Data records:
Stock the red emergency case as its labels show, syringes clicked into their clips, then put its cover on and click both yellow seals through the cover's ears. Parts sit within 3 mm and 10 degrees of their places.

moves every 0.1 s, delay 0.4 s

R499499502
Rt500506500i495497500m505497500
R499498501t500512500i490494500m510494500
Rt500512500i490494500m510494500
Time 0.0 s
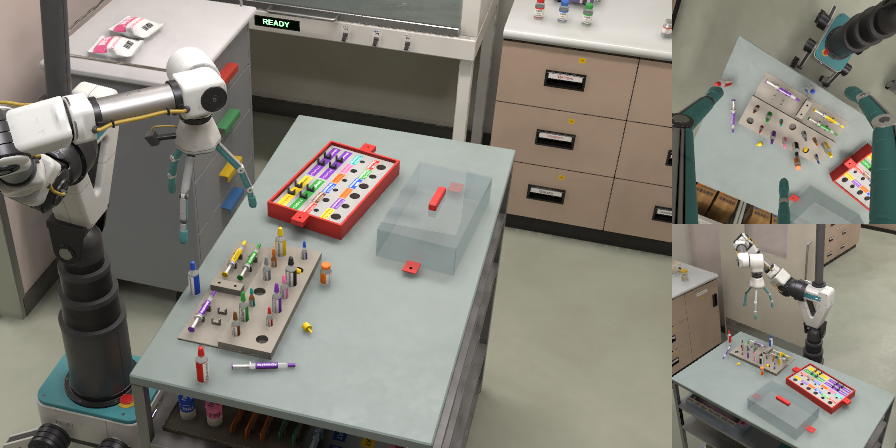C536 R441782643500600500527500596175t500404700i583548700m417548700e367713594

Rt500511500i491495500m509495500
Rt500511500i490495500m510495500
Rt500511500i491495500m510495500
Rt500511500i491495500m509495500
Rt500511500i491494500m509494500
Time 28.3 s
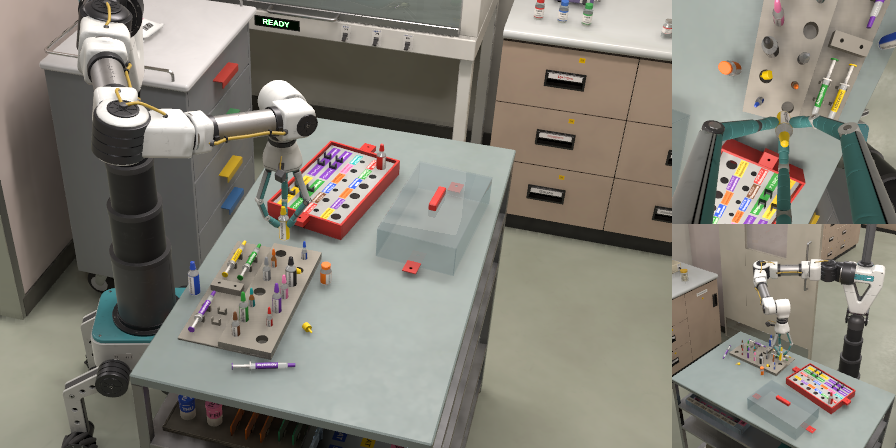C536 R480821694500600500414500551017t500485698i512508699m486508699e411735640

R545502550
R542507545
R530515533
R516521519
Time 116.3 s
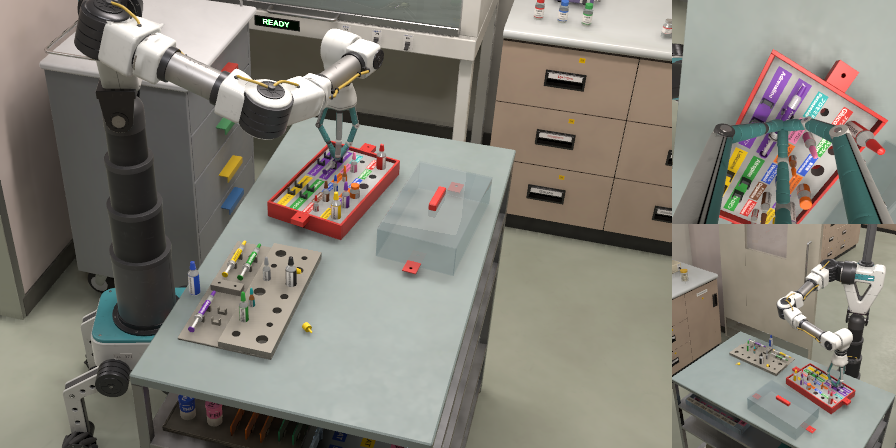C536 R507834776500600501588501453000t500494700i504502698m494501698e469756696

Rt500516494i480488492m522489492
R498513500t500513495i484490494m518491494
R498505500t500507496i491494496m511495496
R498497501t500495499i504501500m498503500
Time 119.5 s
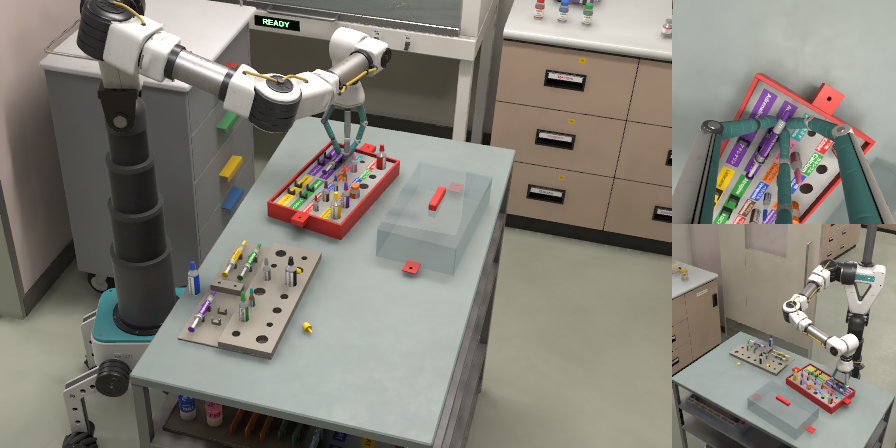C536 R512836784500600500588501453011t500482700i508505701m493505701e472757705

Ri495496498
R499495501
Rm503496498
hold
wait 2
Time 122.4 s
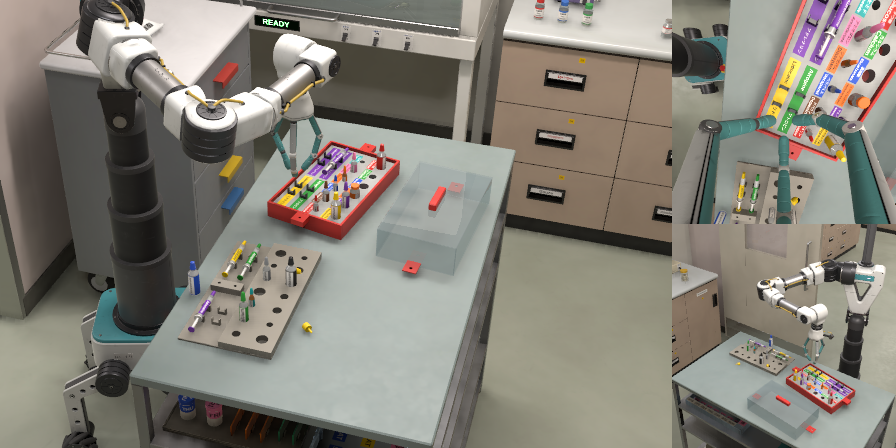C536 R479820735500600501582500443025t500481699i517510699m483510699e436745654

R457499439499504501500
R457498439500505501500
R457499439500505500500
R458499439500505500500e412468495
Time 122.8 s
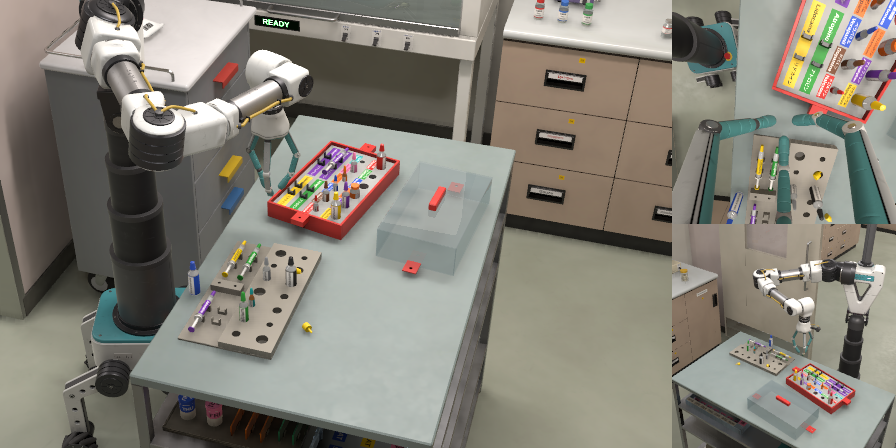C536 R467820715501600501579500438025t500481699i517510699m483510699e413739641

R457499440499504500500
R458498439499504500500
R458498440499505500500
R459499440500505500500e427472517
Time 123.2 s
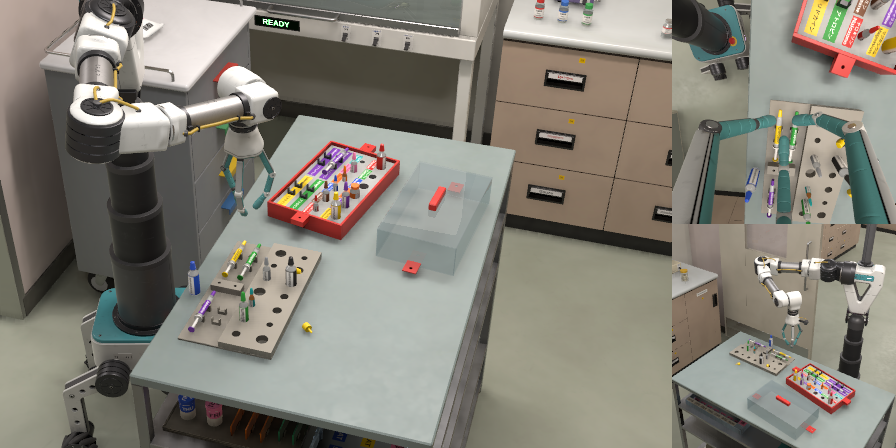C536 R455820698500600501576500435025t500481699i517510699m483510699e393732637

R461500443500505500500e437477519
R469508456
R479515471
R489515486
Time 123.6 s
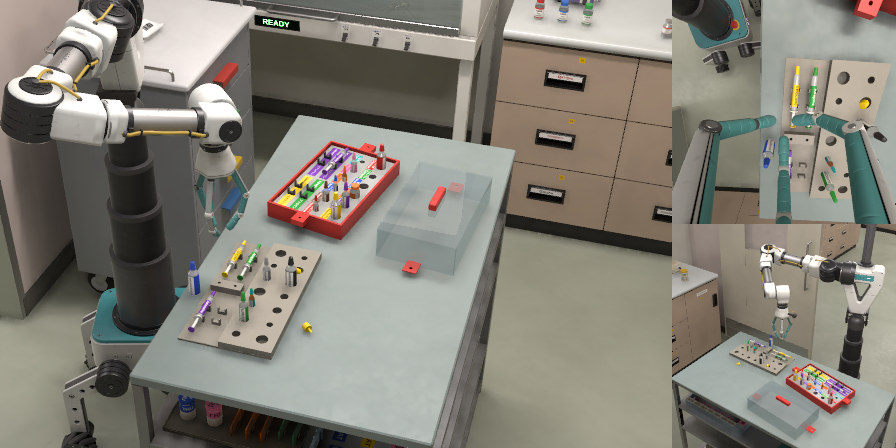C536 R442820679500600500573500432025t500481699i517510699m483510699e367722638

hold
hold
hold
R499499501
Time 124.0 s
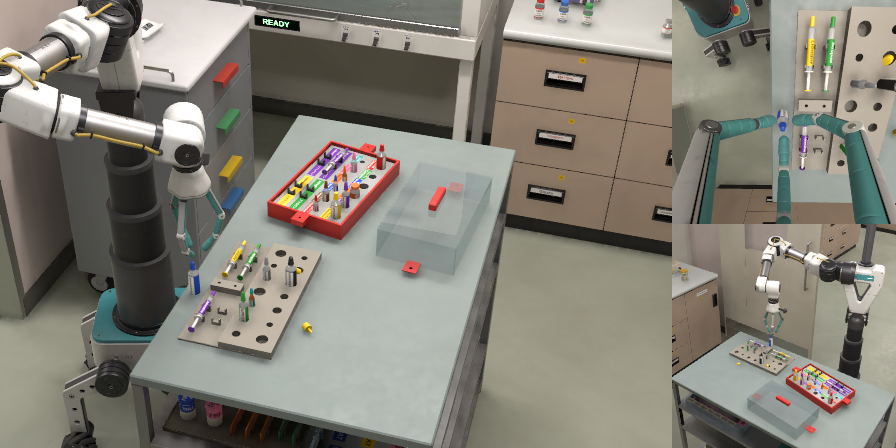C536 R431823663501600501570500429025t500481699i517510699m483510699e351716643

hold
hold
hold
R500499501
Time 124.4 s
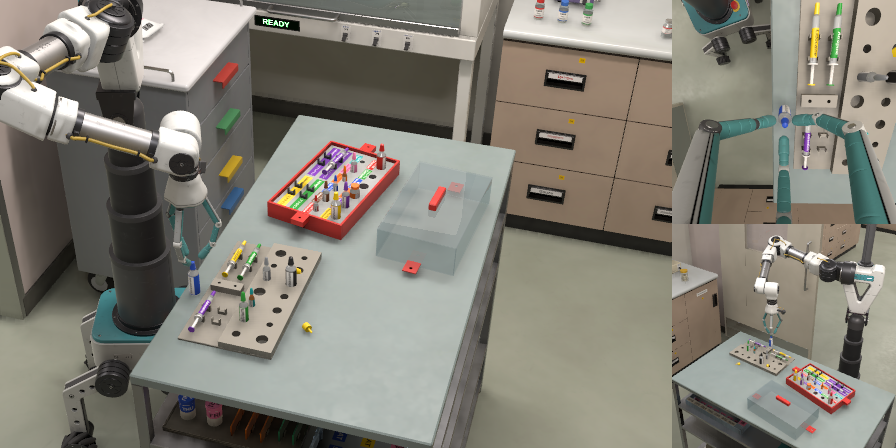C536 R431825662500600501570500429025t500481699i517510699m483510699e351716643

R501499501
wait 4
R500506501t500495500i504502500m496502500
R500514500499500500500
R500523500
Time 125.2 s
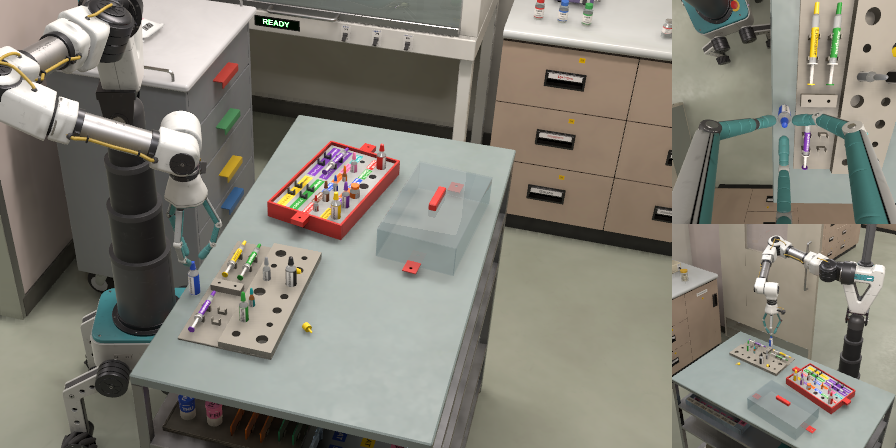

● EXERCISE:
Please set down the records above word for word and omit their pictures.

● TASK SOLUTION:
Stock the red emergency case as its labels show, syringes clicked into their clips, then put its cover on and click both yellow seals through the cover's ears. Parts sit within 3 mm and 10 degrees of their places.

moves every 0.1 s, delay 0.4 s

R499499502
Rt500506500i495497500m505497500
R499498501t500512500i490494500m510494500
Rt500512500i490494500m510494500
Time 0.0 s
C536 R441782643500600500527500596175t500404700i583548700m417548700e367713594

Rt500511500i491495500m509495500
Rt500511500i490495500m510495500
Rt500511500i491495500m510495500
Rt500511500i491495500m509495500
Rt500511500i491494500m509494500
Time 28.3 s
C536 R480821694500600500414500551017t500485698i512508699m486508699e411735640

R545502550
R542507545
R530515533
R516521519
Time 116.3 s
C536 R507834776500600501588501453000t500494700i504502698m494501698e469756696

Rt500516494i480488492m522489492
R498513500t500513495i484490494m518491494
R498505500t500507496i491494496m511495496
R498497501t500495499i504501500m498503500
Time 119.5 s
C536 R512836784500600500588501453011t500482700i508505701m493505701e472757705

Ri495496498
R499495501
Rm503496498
hold
wait 2
Time 122.4 s
C536 R479820735500600501582500443025t500481699i517510699m483510699e436745654

R457499439499504501500
R457498439500505501500
R457499439500505500500
R458499439500505500500e412468495
Time 122.8 s
C536 R467820715501600501579500438025t500481699i517510699m483510699e413739641

R457499440499504500500
R458498439499504500500
R458498440499505500500
R459499440500505500500e427472517
Time 123.2 s
C536 R455820698500600501576500435025t500481699i517510699m483510699e393732637

R461500443500505500500e437477519
R469508456
R479515471
R489515486
Time 123.6 s
C536 R442820679500600500573500432025t500481699i517510699m483510699e367722638

hold
hold
hold
R499499501
Time 124.0 s
C536 R431823663501600501570500429025t500481699i517510699m483510699e351716643

hold
hold
hold
R500499501
Time 124.4 s
C536 R431825662500600501570500429025t500481699i517510699m483510699e351716643

R501499501
wait 4
R500506501t500495500i504502500m496502500
R500514500499500500500
R500523500
Time 125.2 s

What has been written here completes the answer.